Gula adalah salah satu barang kebutuhan pokok yang diprediksi akan meroket selama ramadhan dan lebaran nanti.
Hanya saja, tahun ini diprediksi lonjakan harga gula itu bisa beberapa kali lipat. Hal ini disebabkan beberapa hal.
Salah satunya turunnya rata-rata rendemen tebu sejumlah perkebunan akan turun drastis, hingga 15 persen.
Menurut Direktur Penelitian dan Pengembangan PT Riset Perkebunan Nusantara (PT RPN), Gede Wibawa, perkebunan tebu diprediksi akan terganggu kinerja produksinya saat musim kemarau basah.
Meski sudah memasuki bulan April, namun akhir-akhir ini masih sering turun hujan, terutama di Pulau Jawa.
Gede menjelaskan saat musim kemarau, musim giling tengah berlangsung dan jika terlalu banyak air, maka petani akan sulit memanen dan pengangkutan pun sulit dilakukan.
”Kemudian rendemen bisa turun karena terlalu banyak air. Tebu ini perlu musim kering saat membentuk gulanya. Kalau kemarau basah, rendemennya turun, ini kalau kita bandingkan dengan kondisi normal ya,” kata Gede.
Menurutnya, meskipun volume produksinya bagus, produksi gula berpotensi berkurang karena penurunan rendemen itu. Gede memprediksi produksi tebu bisa naik 5% namun rendemen bisa turun hingga 15%.
Pada saat yang bersamaan, cuaca di Thailand juga tak mendukung bagi perkebunan tebu di sana.
Hasil panen tebu Thailand diprediksi jatuh ke level terendah dalam empat tahun terakhir seiring cuaca kering yang melanda. Akibatnya, suplai global dapat semakin defisit.
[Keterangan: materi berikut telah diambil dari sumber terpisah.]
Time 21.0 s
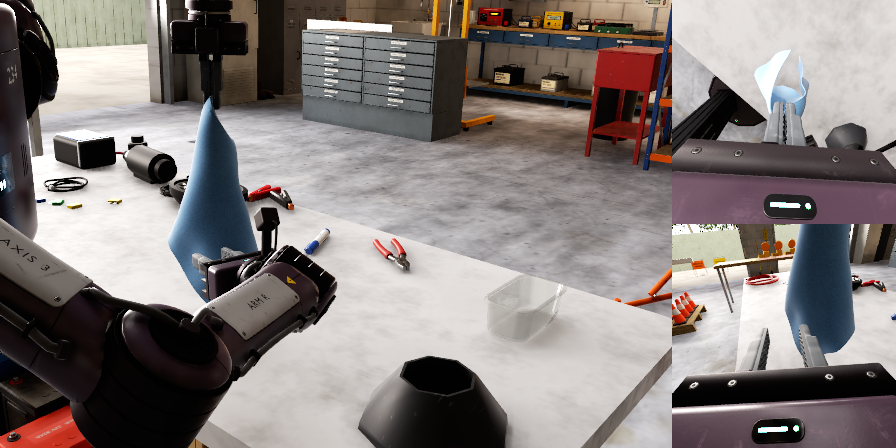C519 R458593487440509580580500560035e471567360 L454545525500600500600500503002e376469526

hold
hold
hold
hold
Thai Sugar Millers Corp. menyampaikan produksi gula periode 2015-2016 dapat jatuh di bawah 100 juta ton. Artinya, pencapaian tersebut bakal lebih rendah dibandingkan 2011-2012. Tahun lalu, produksi menghasilkan 106 juta ton.
Dalam 91 hari terakhir, produksi gula sudah sebesar 7,19 ton. Angka ini merosot dari periode yang sama di tahun sebelumnya sebesar 8 juta ton.
Montri Vissanupornprasit, Secretary General North Eastern Sugar Cane Planters Federation, mengatakan kelanjutan cuaca kering memperburuk kualitas dan hasil tebu.
“Keseluruhan produksi mungkin hanya mencapai 95 juta ton,” tuturnya seperti dikutip dari Bloomberg.
F.O.Licht Senior Commodity Analyst Stefan Uhlenbrock di Bangkok berpendapat defisit gula dunia pada periode 2015-2016 berkisar 6,5 juta ton, naik dari perkiraan sebelumnya sebesar 5,2 juta ton. Sedangkan defisit 2016-2017 berjumlah 1,5 juta ton.
Jika kondisi di dalam negeri, lambung karena rendemen yang buruk sementara di luar negeri suplai juga berkurang seperti di Thailand, maka sinyal merah ketahanan pangan di Indonesia bisa menyala.
Selama ini Indonesia banyak mengimpor gula kristal putih dari Thailand. Jika stok di Thailand menurun, maka Indonesia pun bisa terpengaruh.
Kondisi akan membahayakan kondisi di Indonesia, jelang ramadhan dan lebaran. Bisa-bisa gula akan menghilang karena menurunnya produksi pabrik gula dan impor juga tak lancar.